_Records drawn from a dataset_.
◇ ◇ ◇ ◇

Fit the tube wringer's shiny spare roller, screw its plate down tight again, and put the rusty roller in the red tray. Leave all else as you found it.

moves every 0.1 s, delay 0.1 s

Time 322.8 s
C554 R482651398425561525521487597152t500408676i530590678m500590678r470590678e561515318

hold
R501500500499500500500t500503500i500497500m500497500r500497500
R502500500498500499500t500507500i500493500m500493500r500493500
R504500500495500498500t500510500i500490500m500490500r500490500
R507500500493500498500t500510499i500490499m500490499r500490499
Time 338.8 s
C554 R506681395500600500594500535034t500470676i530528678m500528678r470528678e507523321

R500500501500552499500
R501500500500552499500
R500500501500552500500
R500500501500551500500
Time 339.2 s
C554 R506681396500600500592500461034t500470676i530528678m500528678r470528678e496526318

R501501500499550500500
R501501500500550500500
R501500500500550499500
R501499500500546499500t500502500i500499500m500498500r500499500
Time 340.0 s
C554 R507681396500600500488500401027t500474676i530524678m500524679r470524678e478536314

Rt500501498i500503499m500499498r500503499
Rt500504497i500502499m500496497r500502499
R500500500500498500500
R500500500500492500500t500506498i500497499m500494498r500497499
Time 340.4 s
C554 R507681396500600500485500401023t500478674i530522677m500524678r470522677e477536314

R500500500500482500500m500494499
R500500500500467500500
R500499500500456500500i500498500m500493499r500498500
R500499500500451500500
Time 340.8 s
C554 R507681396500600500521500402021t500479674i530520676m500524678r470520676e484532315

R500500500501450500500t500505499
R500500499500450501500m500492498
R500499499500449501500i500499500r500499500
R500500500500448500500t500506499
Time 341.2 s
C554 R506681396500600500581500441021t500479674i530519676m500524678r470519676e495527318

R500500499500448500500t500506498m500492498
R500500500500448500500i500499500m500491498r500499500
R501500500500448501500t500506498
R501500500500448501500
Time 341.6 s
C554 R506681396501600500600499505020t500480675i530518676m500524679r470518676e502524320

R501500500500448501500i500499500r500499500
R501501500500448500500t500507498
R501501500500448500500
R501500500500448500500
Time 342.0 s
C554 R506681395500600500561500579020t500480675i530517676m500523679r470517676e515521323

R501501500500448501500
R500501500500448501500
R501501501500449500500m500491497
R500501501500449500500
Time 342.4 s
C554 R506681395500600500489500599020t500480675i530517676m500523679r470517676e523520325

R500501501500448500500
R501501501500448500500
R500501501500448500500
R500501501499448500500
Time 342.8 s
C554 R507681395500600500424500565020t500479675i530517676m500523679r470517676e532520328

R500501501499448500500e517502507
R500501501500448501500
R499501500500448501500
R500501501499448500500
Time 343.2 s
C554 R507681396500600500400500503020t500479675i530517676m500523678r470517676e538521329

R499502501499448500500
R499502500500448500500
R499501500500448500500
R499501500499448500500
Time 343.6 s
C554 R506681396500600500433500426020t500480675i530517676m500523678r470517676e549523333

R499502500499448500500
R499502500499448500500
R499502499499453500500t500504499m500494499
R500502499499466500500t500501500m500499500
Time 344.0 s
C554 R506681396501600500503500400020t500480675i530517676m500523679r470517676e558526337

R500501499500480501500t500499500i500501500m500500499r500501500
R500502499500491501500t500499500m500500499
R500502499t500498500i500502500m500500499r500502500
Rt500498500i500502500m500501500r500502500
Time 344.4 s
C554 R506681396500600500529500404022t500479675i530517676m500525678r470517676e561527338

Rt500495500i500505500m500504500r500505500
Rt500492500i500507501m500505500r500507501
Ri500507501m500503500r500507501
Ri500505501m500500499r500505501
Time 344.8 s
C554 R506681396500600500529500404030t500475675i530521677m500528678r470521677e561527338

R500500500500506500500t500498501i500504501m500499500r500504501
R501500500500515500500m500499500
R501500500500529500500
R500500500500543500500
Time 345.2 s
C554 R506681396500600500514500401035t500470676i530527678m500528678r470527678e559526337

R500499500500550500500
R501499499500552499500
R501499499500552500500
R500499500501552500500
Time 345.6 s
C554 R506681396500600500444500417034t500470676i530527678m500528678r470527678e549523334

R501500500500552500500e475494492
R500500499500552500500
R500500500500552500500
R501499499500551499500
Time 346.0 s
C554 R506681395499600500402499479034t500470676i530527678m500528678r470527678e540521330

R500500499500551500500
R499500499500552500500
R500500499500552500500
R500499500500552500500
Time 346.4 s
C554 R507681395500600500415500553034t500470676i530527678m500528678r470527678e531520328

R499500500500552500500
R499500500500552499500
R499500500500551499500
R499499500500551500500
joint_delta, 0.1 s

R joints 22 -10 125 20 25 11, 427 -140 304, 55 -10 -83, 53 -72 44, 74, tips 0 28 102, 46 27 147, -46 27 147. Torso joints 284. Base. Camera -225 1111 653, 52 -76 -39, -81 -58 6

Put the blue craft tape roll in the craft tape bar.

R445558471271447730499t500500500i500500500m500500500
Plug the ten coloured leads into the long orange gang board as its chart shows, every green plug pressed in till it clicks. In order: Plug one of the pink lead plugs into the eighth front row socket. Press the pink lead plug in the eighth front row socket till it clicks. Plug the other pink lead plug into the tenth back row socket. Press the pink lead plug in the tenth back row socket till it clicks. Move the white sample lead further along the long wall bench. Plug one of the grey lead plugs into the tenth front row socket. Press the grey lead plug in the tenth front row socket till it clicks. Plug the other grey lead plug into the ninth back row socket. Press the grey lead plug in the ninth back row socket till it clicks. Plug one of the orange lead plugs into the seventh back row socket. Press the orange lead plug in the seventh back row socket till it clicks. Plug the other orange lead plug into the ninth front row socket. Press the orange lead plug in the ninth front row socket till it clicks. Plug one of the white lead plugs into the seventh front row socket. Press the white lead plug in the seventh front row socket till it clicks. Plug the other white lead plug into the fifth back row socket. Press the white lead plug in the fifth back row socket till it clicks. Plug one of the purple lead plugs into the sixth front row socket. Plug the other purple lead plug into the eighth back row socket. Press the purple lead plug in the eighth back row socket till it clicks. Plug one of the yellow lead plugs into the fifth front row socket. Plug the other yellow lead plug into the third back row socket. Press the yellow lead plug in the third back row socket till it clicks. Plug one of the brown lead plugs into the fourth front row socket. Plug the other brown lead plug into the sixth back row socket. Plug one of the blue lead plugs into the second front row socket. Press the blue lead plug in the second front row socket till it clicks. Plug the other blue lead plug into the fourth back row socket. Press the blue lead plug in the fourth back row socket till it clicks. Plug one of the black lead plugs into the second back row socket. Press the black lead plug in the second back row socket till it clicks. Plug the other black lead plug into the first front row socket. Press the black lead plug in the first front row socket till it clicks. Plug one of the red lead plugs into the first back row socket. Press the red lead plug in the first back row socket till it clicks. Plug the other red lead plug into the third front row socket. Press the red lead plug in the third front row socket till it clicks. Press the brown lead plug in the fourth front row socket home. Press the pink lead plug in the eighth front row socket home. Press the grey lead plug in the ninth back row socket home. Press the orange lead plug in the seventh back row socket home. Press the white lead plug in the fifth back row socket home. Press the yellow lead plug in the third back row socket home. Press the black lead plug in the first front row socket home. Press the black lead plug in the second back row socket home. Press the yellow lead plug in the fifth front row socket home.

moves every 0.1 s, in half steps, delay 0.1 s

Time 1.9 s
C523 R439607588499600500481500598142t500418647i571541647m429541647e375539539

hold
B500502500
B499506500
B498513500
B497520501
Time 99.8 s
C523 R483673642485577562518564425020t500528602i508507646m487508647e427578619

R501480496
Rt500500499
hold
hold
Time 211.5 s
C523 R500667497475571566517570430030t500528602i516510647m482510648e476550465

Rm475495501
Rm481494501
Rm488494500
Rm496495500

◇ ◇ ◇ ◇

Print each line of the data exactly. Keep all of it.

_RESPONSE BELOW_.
Fit the tube wringer's shiny spare roller, screw its plate down tight again, and put the rusty roller in the red tray. Leave all else as you found it.

moves every 0.1 s, delay 0.1 s

Time 322.8 s
C554 R482651398425561525521487597152t500408676i530590678m500590678r470590678e561515318

hold
R501500500499500500500t500503500i500497500m500497500r500497500
R502500500498500499500t500507500i500493500m500493500r500493500
R504500500495500498500t500510500i500490500m500490500r500490500
R507500500493500498500t500510499i500490499m500490499r500490499
Time 338.8 s
C554 R506681395500600500594500535034t500470676i530528678m500528678r470528678e507523321

R500500501500552499500
R501500500500552499500
R500500501500552500500
R500500501500551500500
Time 339.2 s
C554 R506681396500600500592500461034t500470676i530528678m500528678r470528678e496526318

R501501500499550500500
R501501500500550500500
R501500500500550499500
R501499500500546499500t500502500i500499500m500498500r500499500
Time 340.0 s
C554 R507681396500600500488500401027t500474676i530524678m500524679r470524678e478536314

Rt500501498i500503499m500499498r500503499
Rt500504497i500502499m500496497r500502499
R500500500500498500500
R500500500500492500500t500506498i500497499m500494498r500497499
Time 340.4 s
C554 R507681396500600500485500401023t500478674i530522677m500524678r470522677e477536314

R500500500500482500500m500494499
R500500500500467500500
R500499500500456500500i500498500m500493499r500498500
R500499500500451500500
Time 340.8 s
C554 R507681396500600500521500402021t500479674i530520676m500524678r470520676e484532315

R500500500501450500500t500505499
R500500499500450501500m500492498
R500499499500449501500i500499500r500499500
R500500500500448500500t500506499
Time 341.2 s
C554 R506681396500600500581500441021t500479674i530519676m500524678r470519676e495527318

R500500499500448500500t500506498m500492498
R500500500500448500500i500499500m500491498r500499500
R501500500500448501500t500506498
R501500500500448501500
Time 341.6 s
C554 R506681396501600500600499505020t500480675i530518676m500524679r470518676e502524320

R501500500500448501500i500499500r500499500
R501501500500448500500t500507498
R501501500500448500500
R501500500500448500500
Time 342.0 s
C554 R506681395500600500561500579020t500480675i530517676m500523679r470517676e515521323

R501501500500448501500
R500501500500448501500
R501501501500449500500m500491497
R500501501500449500500
Time 342.4 s
C554 R506681395500600500489500599020t500480675i530517676m500523679r470517676e523520325

R500501501500448500500
R501501501500448500500
R500501501500448500500
R500501501499448500500
Time 342.8 s
C554 R507681395500600500424500565020t500479675i530517676m500523679r470517676e532520328

R500501501499448500500e517502507
R500501501500448501500
R499501500500448501500
R500501501499448500500
Time 343.2 s
C554 R507681396500600500400500503020t500479675i530517676m500523678r470517676e538521329

R499502501499448500500
R499502500500448500500
R499501500500448500500
R499501500499448500500
Time 343.6 s
C554 R506681396500600500433500426020t500480675i530517676m500523678r470517676e549523333

R499502500499448500500
R499502500499448500500
R499502499499453500500t500504499m500494499
R500502499499466500500t500501500m500499500
Time 344.0 s
C554 R506681396501600500503500400020t500480675i530517676m500523679r470517676e558526337

R500501499500480501500t500499500i500501500m500500499r500501500
R500502499500491501500t500499500m500500499
R500502499t500498500i500502500m500500499r500502500
Rt500498500i500502500m500501500r500502500
Time 344.4 s
C554 R506681396500600500529500404022t500479675i530517676m500525678r470517676e561527338

Rt500495500i500505500m500504500r500505500
Rt500492500i500507501m500505500r500507501
Ri500507501m500503500r500507501
Ri500505501m500500499r500505501
Time 344.8 s
C554 R506681396500600500529500404030t500475675i530521677m500528678r470521677e561527338

R500500500500506500500t500498501i500504501m500499500r500504501
R501500500500515500500m500499500
R501500500500529500500
R500500500500543500500
Time 345.2 s
C554 R506681396500600500514500401035t500470676i530527678m500528678r470527678e559526337

R500499500500550500500
R501499499500552499500
R501499499500552500500
R500499500501552500500
Time 345.6 s
C554 R506681396500600500444500417034t500470676i530527678m500528678r470527678e549523334

R501500500500552500500e475494492
R500500499500552500500
R500500500500552500500
R501499499500551499500
Time 346.0 s
C554 R506681395499600500402499479034t500470676i530527678m500528678r470527678e540521330

R500500499500551500500
R499500499500552500500
R500500499500552500500
R500499500500552500500
Time 346.4 s
C554 R507681395500600500415500553034t500470676i530527678m500528678r470527678e531520328

R499500500500552500500
R499500500500552499500
R499500500500551499500
R499499500500551500500
joint_delta, 0.1 s

R joints 22 -10 125 20 25 11, 427 -140 304, 55 -10 -83, 53 -72 44, 74, tips 0 28 102, 46 27 147, -46 27 147. Torso joints 284. Base. Camera -225 1111 653, 52 -76 -39, -81 -58 6

Put the blue craft tape roll in the craft tape bar.

R445558471271447730499t500500500i500500500m500500500
Plug the ten coloured leads into the long orange gang board as its chart shows, every green plug pressed in till it clicks. In order: Plug one of the pink lead plugs into the eighth front row socket. Press the pink lead plug in the eighth front row socket till it clicks. Plug the other pink lead plug into the tenth back row socket. Press the pink lead plug in the tenth back row socket till it clicks. Move the white sample lead further along the long wall bench. Plug one of the grey lead plugs into the tenth front row socket. Press the grey lead plug in the tenth front row socket till it clicks. Plug the other grey lead plug into the ninth back row socket. Press the grey lead plug in the ninth back row socket till it clicks. Plug one of the orange lead plugs into the seventh back row socket. Press the orange lead plug in the seventh back row socket till it clicks. Plug the other orange lead plug into the ninth front row socket. Press the orange lead plug in the ninth front row socket till it clicks. Plug one of the white lead plugs into the seventh front row socket. Press the white lead plug in the seventh front row socket till it clicks. Plug the other white lead plug into the fifth back row socket. Press the white lead plug in the fifth back row socket till it clicks. Plug one of the purple lead plugs into the sixth front row socket. Plug the other purple lead plug into the eighth back row socket. Press the purple lead plug in the eighth back row socket till it clicks. Plug one of the yellow lead plugs into the fifth front row socket. Plug the other yellow lead plug into the third back row socket. Press the yellow lead plug in the third back row socket till it clicks. Plug one of the brown lead plugs into the fourth front row socket. Plug the other brown lead plug into the sixth back row socket. Plug one of the blue lead plugs into the second front row socket. Press the blue lead plug in the second front row socket till it clicks. Plug the other blue lead plug into the fourth back row socket. Press the blue lead plug in the fourth back row socket till it clicks. Plug one of the black lead plugs into the second back row socket. Press the black lead plug in the second back row socket till it clicks. Plug the other black lead plug into the first front row socket. Press the black lead plug in the first front row socket till it clicks. Plug one of the red lead plugs into the first back row socket. Press the red lead plug in the first back row socket till it clicks. Plug the other red lead plug into the third front row socket. Press the red lead plug in the third front row socket till it clicks. Press the brown lead plug in the fourth front row socket home. Press the pink lead plug in the eighth front row socket home. Press the grey lead plug in the ninth back row socket home. Press the orange lead plug in the seventh back row socket home. Press the white lead plug in the fifth back row socket home. Press the yellow lead plug in the third back row socket home. Press the black lead plug in the first front row socket home. Press the black lead plug in the second back row socket home. Press the yellow lead plug in the fifth front row socket home.

moves every 0.1 s, in half steps, delay 0.1 s

Time 1.9 s
C523 R439607588499600500481500598142t500418647i571541647m429541647e375539539

hold
B500502500
B499506500
B498513500
B497520501
Time 99.8 s
C523 R483673642485577562518564425020t500528602i508507646m487508647e427578619

R501480496
Rt500500499
hold
hold
Time 211.5 s
C523 R500667497475571566517570430030t500528602i516510647m482510648e476550465

Rm475495501
Rm481494501
Rm488494500
Rm496495500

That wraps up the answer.